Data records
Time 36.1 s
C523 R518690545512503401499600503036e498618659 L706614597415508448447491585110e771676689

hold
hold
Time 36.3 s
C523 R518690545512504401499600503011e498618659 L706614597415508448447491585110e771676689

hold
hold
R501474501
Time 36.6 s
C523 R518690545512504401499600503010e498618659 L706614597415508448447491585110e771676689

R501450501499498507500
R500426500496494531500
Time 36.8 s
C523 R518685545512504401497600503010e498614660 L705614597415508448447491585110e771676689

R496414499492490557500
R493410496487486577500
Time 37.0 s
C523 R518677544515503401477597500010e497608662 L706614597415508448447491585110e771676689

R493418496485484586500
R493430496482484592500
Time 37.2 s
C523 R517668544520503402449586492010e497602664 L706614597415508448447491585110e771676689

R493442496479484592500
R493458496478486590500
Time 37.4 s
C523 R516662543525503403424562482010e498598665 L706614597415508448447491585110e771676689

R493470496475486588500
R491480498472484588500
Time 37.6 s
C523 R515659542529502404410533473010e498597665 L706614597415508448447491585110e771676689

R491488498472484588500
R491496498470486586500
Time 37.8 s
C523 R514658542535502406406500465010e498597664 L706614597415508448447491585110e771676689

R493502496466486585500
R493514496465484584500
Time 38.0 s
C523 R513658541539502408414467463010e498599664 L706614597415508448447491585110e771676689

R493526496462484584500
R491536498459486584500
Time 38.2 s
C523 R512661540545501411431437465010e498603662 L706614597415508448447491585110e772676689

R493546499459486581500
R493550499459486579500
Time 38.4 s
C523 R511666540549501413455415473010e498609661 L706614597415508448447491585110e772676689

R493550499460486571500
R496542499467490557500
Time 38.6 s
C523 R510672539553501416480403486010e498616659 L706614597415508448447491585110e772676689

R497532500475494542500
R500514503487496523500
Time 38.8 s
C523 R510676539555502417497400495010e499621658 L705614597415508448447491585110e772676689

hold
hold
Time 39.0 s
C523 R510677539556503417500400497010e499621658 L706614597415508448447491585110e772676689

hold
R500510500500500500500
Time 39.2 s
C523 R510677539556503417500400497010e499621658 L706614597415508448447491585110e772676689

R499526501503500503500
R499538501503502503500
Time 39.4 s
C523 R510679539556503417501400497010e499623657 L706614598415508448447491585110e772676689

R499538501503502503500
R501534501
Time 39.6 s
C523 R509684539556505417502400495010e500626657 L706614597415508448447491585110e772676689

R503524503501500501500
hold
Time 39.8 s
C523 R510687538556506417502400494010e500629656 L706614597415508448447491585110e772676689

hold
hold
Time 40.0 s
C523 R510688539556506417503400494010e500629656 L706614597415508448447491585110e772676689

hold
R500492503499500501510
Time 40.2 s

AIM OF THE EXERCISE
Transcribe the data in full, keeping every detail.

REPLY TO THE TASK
Time 36.1 s
C523 R518690545512503401499600503036e498618659 L706614597415508448447491585110e771676689

hold
hold
Time 36.3 s
C523 R518690545512504401499600503011e498618659 L706614597415508448447491585110e771676689

hold
hold
R501474501
Time 36.6 s
C523 R518690545512504401499600503010e498618659 L706614597415508448447491585110e771676689

R501450501499498507500
R500426500496494531500
Time 36.8 s
C523 R518685545512504401497600503010e498614660 L705614597415508448447491585110e771676689

R496414499492490557500
R493410496487486577500
Time 37.0 s
C523 R518677544515503401477597500010e497608662 L706614597415508448447491585110e771676689

R493418496485484586500
R493430496482484592500
Time 37.2 s
C523 R517668544520503402449586492010e497602664 L706614597415508448447491585110e771676689

R493442496479484592500
R493458496478486590500
Time 37.4 s
C523 R516662543525503403424562482010e498598665 L706614597415508448447491585110e771676689

R493470496475486588500
R491480498472484588500
Time 37.6 s
C523 R515659542529502404410533473010e498597665 L706614597415508448447491585110e771676689

R491488498472484588500
R491496498470486586500
Time 37.8 s
C523 R514658542535502406406500465010e498597664 L706614597415508448447491585110e771676689

R493502496466486585500
R493514496465484584500
Time 38.0 s
C523 R513658541539502408414467463010e498599664 L706614597415508448447491585110e771676689

R493526496462484584500
R491536498459486584500
Time 38.2 s
C523 R512661540545501411431437465010e498603662 L706614597415508448447491585110e772676689

R493546499459486581500
R493550499459486579500
Time 38.4 s
C523 R511666540549501413455415473010e498609661 L706614597415508448447491585110e772676689

R493550499460486571500
R496542499467490557500
Time 38.6 s
C523 R510672539553501416480403486010e498616659 L706614597415508448447491585110e772676689

R497532500475494542500
R500514503487496523500
Time 38.8 s
C523 R510676539555502417497400495010e499621658 L705614597415508448447491585110e772676689

hold
hold
Time 39.0 s
C523 R510677539556503417500400497010e499621658 L706614597415508448447491585110e772676689

hold
R500510500500500500500
Time 39.2 s
C523 R510677539556503417500400497010e499621658 L706614597415508448447491585110e772676689

R499526501503500503500
R499538501503502503500
Time 39.4 s
C523 R510679539556503417501400497010e499623657 L706614598415508448447491585110e772676689

R499538501503502503500
R501534501
Time 39.6 s
C523 R509684539556505417502400495010e500626657 L706614597415508448447491585110e772676689

R503524503501500501500
hold
Time 39.8 s
C523 R510687538556506417502400494010e500629656 L706614597415508448447491585110e772676689

hold
hold
Time 40.0 s
C523 R510688539556506417503400494010e500629656 L706614597415508448447491585110e772676689

hold
R500492503499500501510
Time 40.2 s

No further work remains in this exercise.